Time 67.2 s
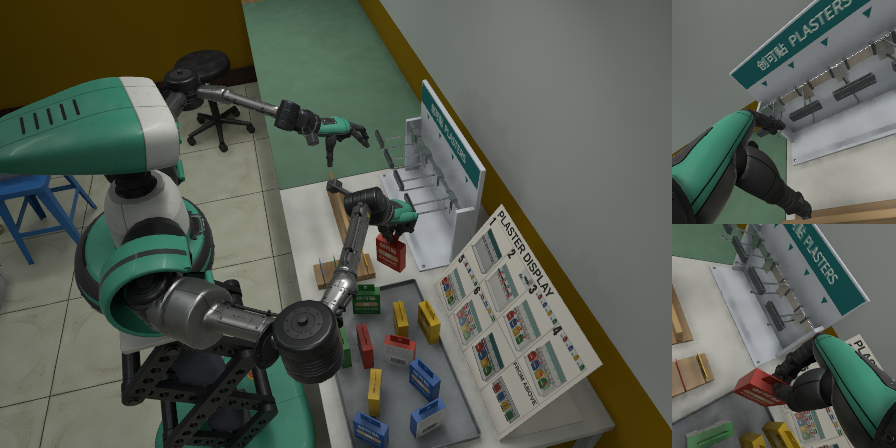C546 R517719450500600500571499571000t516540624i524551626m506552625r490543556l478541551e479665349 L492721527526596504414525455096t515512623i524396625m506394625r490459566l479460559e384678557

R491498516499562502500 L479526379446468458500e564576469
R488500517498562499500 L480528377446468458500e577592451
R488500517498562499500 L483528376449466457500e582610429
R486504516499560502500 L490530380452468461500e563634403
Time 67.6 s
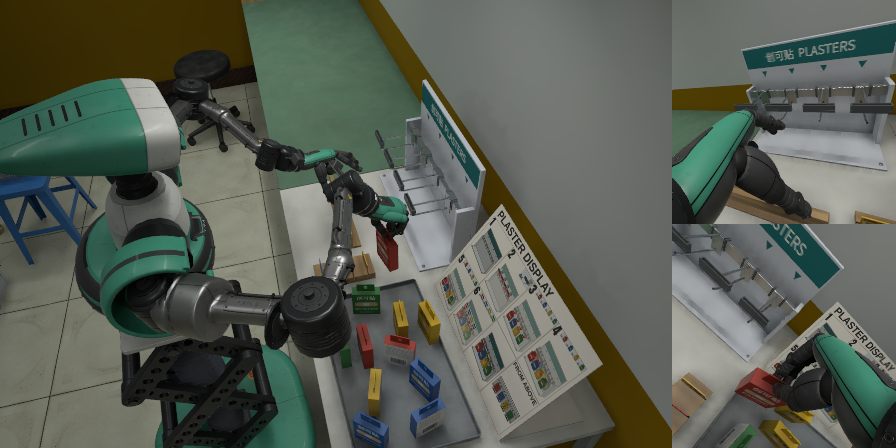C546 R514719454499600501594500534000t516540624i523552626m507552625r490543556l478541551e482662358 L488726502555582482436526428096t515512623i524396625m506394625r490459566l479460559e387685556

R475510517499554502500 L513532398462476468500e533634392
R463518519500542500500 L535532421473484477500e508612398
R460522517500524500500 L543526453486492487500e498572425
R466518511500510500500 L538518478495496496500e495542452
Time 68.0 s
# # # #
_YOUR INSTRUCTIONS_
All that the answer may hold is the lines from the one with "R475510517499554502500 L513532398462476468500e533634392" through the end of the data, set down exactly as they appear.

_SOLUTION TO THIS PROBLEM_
R475510517499554502500 L513532398462476468500e533634392
R463518519500542500500 L535532421473484477500e508612398
R460522517500524500500 L543526453486492487500e498572425
R466518511500510500500 L538518478495496496500e495542452
Time 68.0 s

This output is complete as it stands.